After a season of navigating the wintery roads or being stationed in the garage, your bike could probably use a little TLC. Or you might be in the market for a new set of wheels. In this first post of our Bike Month blog series, Gear Up with A\J, we’re sharing some key things you need to know for maintaining your ride.
Here are three things you can learn to do at home:
Cleaning your chain
- Shift your gears so that the chain is on the largest ring at the front of your bike and smallest socket at the rear
- Lean your bike against a surface (so you can work hands free) and laydown newspaper under your bike
- Slowly turn the pedals backwards and wipe down the chain with a rag saturated with solvent, such as WD-40 or isopropyl alcohol. Do this until grease no longer comes off onto the rag along the length of the chain.
- Wipe down the areas that come in contact with the chain. You can dip a toothbrush in solvent to get at the hard to reach spaces.
- Wipe down your chain with the solvent soaked rag one last time.
Lubricating the moving parts
- Use bike-formulated lubricant and add a few drops of oil to the areas of your bike where there’s friction between metal components. This includes your derailleur and brake assemblies, brake and derailleur cables, brake and shifter levers and pedals.
Checking your tire pressure
- Look for the recommended tire pressure on the sidewall of your tire.
- Use a tire gauge to check the pressure as you inflate your tire and adjust accordingly.

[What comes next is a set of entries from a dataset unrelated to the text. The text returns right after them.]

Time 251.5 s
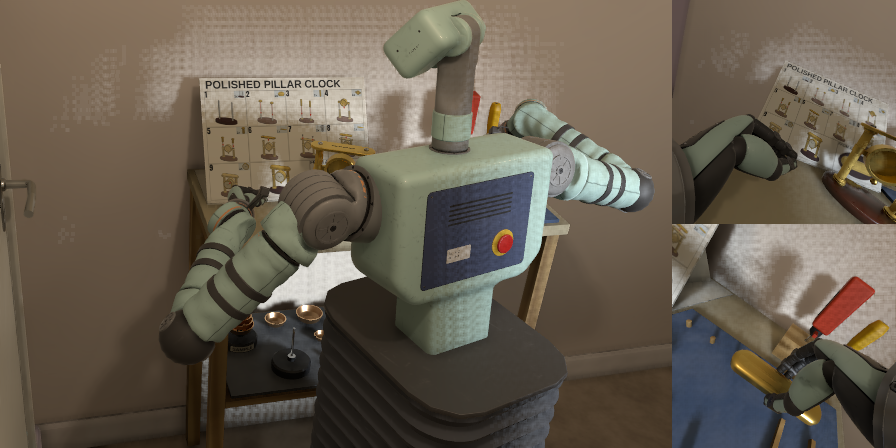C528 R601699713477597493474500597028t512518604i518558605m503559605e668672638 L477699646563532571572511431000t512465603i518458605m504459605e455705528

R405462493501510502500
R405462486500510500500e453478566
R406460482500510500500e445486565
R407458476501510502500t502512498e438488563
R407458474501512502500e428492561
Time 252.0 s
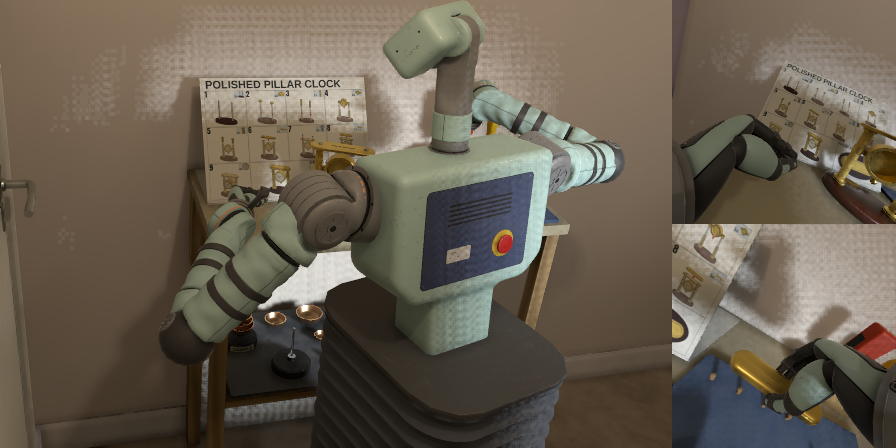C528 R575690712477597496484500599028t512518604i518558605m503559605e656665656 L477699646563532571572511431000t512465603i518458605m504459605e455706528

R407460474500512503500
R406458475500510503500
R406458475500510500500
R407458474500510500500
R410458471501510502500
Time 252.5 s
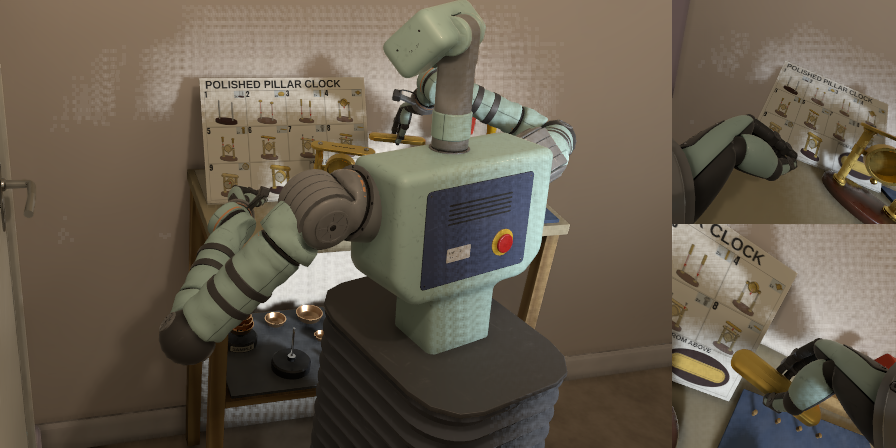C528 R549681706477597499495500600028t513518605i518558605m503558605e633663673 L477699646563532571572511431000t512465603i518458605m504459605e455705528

Using bike shop resources:
Community bicycle resource centres, such as Recycle Cycles in Kitchener, Ontario, are a good place to have your questions answered about more complex bike issues. The Waterloo Public Interest Research Group launched Recycle Cycles in the mid 1990s and it became a Working Centre project in 1997. In 2012, they repaired 4000 bikes and logged 5000 volunteer hours. While at commercial bike shops you drop your bike off and a mechanic works on it in exchange for money, at Recycle Cycles you work on your own bike with the help of volunteers. But unfortunately, not everyone feels comfortable or welcome in bike shops. “They’re like the cool kids’ table in high school,” joked one of the A\J staffers. To help break down these barriers, Recycle Cycles hosts a Women’s and Trans Bike Night every Tuesday.

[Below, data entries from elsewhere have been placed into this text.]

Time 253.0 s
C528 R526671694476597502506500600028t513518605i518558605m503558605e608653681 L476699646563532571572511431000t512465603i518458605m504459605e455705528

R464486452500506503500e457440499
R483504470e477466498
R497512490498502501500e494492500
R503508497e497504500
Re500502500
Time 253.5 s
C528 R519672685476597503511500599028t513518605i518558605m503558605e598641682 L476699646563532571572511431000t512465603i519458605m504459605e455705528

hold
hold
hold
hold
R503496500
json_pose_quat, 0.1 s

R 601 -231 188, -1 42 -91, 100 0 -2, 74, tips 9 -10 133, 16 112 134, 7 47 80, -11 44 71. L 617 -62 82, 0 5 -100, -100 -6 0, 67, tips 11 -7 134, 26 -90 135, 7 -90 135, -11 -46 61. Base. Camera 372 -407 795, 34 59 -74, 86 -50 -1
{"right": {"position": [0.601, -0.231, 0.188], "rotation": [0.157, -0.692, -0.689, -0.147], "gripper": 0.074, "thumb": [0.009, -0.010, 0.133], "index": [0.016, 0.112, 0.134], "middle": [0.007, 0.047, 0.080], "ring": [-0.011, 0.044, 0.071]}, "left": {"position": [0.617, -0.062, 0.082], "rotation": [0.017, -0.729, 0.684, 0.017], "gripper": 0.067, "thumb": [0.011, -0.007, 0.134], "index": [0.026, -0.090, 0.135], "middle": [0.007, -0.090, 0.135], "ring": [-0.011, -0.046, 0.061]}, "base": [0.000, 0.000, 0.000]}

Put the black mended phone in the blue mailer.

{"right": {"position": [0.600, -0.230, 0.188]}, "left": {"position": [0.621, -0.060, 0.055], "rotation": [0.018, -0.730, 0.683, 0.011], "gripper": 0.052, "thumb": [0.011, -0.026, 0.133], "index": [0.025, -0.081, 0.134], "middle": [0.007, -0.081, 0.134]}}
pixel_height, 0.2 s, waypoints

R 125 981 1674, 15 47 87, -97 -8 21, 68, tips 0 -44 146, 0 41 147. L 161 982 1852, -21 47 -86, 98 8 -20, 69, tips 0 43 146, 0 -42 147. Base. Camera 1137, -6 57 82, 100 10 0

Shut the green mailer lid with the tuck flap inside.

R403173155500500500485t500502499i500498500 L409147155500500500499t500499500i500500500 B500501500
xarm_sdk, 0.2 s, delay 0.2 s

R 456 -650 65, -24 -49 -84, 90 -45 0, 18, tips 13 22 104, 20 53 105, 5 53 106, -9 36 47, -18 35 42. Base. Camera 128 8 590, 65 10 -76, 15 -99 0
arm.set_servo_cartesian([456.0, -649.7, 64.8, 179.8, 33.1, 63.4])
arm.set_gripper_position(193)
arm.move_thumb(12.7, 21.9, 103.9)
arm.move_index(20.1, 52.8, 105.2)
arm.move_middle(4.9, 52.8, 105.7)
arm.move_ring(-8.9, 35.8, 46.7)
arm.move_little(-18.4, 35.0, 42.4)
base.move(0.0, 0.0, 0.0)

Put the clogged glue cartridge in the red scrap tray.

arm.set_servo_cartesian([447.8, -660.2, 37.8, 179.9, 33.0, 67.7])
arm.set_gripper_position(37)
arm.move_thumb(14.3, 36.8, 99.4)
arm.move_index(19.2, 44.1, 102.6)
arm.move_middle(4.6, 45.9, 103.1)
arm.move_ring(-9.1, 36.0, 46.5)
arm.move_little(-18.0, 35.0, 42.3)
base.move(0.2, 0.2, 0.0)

“Bike shops can be intimidating because they are typically male-dominated environments," explains Fig, a volunteer at Recycle Cycles. "There’s different gender dynamics that can play out, whether people are conscious of it or not. More often, men are socialized to learn hands-on skills and this can create a gender divide regarding who feels comfortable accessing bike resources."
“Knowing basic bike maintenance can make you more self-sufficient if you rely on your bike a lot. It also enhances your mobility – you don’t have to get bummed out about a flat tire.” She suggests flipping your bike over and getting to know it by having a good look at it and see how things move. She also recommends picking up a copy of Chainbreaker Bike Book: A rough guide to bicycle maintenance (see below for how to win a copy of Chainbreaker!)
While she faces issues of sexism, Fig maintains that challenging stereotypes and stepping out of your comfort zone can be very rewarding. She maintains that you shouldn’t be embarrassed about asking questions and that bike shop staff are there to help you in your learning process. But it’s also important to be courteous, especially when tool sharing. Fig reassures, “Just don’t take tools out of people’s hands and you’ll do great!”